Yo creo que se puede ser ambicioso, que se puede ser digno. A eso nos está invitando este proceso social que no nació ayer, que lleva décadas y hasta siglos en este país, luchando por un espacio de reconocimiento, de poder. Y en eso creo que yo coincido. Yo no creo que uno tenga que entrar desde lo cultural, con actitudes condescendientes. Todavía nos falta mucho para reconocer que vivimos en la cultura y no por fuera de la cultura y que el ministerio no es el ministerio de las fiestas y los y las aplausos y las de vocacionales.
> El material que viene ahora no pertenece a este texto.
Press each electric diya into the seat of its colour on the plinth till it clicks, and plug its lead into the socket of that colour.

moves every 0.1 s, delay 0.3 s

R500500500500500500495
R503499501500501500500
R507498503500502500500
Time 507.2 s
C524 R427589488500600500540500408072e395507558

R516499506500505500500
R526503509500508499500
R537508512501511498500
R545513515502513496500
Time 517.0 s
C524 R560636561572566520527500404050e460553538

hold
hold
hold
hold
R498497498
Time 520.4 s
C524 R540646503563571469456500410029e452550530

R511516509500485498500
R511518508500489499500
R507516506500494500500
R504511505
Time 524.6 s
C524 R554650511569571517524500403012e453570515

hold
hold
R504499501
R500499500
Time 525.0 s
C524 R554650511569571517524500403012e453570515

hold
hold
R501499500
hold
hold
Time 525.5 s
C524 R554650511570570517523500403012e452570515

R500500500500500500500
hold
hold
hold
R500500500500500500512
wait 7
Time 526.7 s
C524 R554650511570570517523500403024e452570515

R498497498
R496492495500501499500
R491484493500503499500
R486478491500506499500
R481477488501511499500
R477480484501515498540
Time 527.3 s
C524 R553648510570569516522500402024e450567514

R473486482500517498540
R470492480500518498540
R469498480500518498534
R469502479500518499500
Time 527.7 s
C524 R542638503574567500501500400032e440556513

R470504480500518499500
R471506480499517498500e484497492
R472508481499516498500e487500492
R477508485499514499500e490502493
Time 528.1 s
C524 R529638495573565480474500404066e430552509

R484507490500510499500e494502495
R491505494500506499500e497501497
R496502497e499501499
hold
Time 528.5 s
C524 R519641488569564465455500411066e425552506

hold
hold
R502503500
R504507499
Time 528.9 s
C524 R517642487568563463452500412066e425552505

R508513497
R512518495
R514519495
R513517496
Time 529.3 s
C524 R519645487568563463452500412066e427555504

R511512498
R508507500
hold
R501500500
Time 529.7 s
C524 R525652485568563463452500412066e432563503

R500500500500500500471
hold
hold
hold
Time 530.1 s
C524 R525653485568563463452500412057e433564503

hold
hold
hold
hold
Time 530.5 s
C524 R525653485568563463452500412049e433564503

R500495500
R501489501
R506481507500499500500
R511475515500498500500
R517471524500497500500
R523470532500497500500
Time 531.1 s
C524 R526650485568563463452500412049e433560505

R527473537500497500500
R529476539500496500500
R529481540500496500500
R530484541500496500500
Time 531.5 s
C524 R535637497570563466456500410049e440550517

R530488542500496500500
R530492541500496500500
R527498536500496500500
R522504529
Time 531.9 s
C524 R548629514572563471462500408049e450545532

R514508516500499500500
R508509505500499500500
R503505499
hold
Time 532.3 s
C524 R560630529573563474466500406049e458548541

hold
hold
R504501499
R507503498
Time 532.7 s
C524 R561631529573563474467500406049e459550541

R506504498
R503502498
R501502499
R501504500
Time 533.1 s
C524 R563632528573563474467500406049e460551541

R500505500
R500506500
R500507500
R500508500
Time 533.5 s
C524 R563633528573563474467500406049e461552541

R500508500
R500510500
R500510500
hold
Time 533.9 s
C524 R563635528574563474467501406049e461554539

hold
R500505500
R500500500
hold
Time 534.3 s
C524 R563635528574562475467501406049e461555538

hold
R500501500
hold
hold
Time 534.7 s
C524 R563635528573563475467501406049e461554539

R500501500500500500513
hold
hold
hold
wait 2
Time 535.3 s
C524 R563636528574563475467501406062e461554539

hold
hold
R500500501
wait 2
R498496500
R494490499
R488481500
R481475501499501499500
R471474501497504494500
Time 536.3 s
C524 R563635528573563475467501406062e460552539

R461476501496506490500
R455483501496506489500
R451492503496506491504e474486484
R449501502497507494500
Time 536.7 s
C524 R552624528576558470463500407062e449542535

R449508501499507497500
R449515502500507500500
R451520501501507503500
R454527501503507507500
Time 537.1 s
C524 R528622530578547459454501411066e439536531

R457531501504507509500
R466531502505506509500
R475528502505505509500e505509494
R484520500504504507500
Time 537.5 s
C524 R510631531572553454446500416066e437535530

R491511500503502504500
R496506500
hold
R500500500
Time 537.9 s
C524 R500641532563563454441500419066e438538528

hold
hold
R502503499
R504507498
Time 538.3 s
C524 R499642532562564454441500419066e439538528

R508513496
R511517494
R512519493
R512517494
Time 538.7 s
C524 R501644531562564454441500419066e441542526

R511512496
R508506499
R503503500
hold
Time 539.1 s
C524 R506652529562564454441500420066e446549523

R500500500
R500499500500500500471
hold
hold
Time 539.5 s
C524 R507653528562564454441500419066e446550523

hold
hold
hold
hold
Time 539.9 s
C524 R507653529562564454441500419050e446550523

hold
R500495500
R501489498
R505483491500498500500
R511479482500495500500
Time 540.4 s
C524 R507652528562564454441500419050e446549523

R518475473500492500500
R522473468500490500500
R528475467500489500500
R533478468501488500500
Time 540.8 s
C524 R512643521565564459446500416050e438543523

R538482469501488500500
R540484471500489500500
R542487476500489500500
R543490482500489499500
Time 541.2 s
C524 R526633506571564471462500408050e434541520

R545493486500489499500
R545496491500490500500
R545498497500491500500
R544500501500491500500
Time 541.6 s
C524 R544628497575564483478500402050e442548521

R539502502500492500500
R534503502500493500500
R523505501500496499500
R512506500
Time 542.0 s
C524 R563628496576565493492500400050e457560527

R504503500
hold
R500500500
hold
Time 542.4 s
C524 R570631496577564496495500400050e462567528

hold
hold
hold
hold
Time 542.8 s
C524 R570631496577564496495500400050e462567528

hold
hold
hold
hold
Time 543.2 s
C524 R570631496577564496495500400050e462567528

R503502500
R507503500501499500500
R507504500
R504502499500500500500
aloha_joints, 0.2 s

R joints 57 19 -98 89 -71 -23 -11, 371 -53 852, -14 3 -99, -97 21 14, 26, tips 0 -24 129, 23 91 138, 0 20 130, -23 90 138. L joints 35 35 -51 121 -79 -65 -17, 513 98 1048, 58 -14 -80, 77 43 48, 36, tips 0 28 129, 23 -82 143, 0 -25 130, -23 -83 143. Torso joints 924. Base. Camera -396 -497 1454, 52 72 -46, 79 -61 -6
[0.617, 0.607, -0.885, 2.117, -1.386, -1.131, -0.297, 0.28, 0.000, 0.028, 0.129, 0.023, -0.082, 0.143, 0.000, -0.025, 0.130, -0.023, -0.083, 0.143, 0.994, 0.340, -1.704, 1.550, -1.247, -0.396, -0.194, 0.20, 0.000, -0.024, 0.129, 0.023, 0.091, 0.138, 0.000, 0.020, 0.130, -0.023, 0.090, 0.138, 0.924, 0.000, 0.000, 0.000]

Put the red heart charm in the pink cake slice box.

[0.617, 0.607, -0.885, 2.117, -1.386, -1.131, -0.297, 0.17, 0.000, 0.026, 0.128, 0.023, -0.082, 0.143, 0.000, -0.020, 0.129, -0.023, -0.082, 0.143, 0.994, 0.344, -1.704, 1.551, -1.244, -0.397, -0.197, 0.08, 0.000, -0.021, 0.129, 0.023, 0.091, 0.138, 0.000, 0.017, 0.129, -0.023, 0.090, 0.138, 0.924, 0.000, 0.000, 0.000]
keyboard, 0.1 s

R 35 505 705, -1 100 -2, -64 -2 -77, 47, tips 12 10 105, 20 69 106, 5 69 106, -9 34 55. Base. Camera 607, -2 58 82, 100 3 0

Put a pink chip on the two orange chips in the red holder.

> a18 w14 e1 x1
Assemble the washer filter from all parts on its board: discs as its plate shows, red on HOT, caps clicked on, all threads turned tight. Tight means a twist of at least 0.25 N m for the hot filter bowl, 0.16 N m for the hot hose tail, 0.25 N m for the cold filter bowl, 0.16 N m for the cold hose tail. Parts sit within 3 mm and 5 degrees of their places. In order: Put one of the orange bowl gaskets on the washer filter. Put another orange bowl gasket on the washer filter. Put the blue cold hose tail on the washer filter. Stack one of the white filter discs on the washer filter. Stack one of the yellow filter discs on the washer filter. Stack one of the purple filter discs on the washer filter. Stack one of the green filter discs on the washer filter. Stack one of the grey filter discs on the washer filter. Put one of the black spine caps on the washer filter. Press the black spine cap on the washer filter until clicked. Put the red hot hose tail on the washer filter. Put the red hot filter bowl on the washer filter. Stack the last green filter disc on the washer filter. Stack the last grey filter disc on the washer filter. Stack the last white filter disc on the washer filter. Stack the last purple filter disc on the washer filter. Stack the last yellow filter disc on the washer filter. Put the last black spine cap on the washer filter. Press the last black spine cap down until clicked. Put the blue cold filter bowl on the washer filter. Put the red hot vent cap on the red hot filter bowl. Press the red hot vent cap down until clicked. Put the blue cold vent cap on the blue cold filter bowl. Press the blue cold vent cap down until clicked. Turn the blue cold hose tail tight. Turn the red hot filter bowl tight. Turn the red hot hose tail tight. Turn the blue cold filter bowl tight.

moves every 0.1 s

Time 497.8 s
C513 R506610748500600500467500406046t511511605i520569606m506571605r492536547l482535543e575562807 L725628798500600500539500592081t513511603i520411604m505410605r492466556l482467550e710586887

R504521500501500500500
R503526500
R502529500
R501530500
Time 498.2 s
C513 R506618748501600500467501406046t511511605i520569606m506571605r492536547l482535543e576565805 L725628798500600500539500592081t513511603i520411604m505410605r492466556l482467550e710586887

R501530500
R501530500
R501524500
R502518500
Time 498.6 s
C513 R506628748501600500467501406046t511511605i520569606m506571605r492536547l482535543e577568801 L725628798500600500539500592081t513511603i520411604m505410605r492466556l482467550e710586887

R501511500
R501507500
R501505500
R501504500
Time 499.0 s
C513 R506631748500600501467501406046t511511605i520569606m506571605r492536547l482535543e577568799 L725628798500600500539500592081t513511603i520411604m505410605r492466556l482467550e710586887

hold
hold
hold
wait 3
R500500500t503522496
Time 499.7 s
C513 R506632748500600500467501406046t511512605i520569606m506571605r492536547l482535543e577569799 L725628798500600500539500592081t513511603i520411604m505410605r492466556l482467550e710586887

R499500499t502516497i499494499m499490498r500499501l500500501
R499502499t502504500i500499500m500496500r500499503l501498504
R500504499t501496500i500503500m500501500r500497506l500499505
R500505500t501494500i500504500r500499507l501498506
«Nosotros queremos ser los más influyentes y creo que tenemos claro y nosotros, todos los gestores culturales, nuestro papel en la historia: la influencia de la cultura es lo que queda después de la muerte, es la es la vida que queda después de la muerte. Y nosotros sabemos eso y por eso no trabajamos para hoy, trabajamos con un horizonte, sabiendo que lo que sembramos seguramente otros lo van a recoger. «
Pero bueno, yo creo que un ministro o una ministra que venga le corresponderá seguir con esa convicción. Yo lo que le quiero dejar a los gestores y lo que le quiero dejar a quien venga después a gobernar este ministerio es precisamente una capacidad de gobernar un ministerio fortalecido con regionales, un ministerio fortalecido con -por lo menos- la mitad de su planta creada como funcionarios, con salarios dignos para la gente, con todas sus entidades adscritas como la Biblioteca Nacional, el Museo Nacional, el Archivo General de la Nación, el ICANH, el Caro y Cuervo fortalecidas y con unas relaciones interinstitucionales con los otros ministerios lo suficientemente fuertes para convencernos de que podemos hacer infraestructura cultural en Colombia. Por ejemplo, con paneles solares, con el Ministerio de Minas, que podemos trabajar escuelas de artes y oficios asociadas a los oficios del campo con Agricultura, que podemos soñar con que en cada hospital de Colombia construyamos infraestructura cultural como bibliotecas en salud y así sucesivamente, creando y tejiendo un sueño que creo que muchos hemos tenido y que no hemos podido realizar porque nos sigue mirando, nos siguen mirando como esa Cenicienta de la que tú hablas.
Probablemente no seremos los más grandes porque aún falta para eso, pero yo creo que ni siquiera nosotros lo queremos ser. Nosotros queremos ser los más influyentes y creo que tenemos claro y nosotros, todos los gestores culturales, nuestro papel en la historia: la influencia de la cultura es lo que queda después de la muerte, es la es la vida que queda después de la muerte. Y nosotros sabemos eso y por eso no trabajamos para hoy, trabajamos con un horizonte, sabiendo que lo que sembramos seguramente otros lo van a recoger.
LFPG: Ministro Juan David Correa, Ministro de las Culturas, las Artes y los Saberes desde la Gaitana Periodismo independiente le agradecemos especialmente que nos haya concedido esta entrevista en esta mañana de jueves.
MJDC: Un abrazo muy grande para todos los oyentes y para ti. Nos vemos pronto.
LFPG: Nos vemos pronto. Gracias, señor ministro. Feliz resto de día.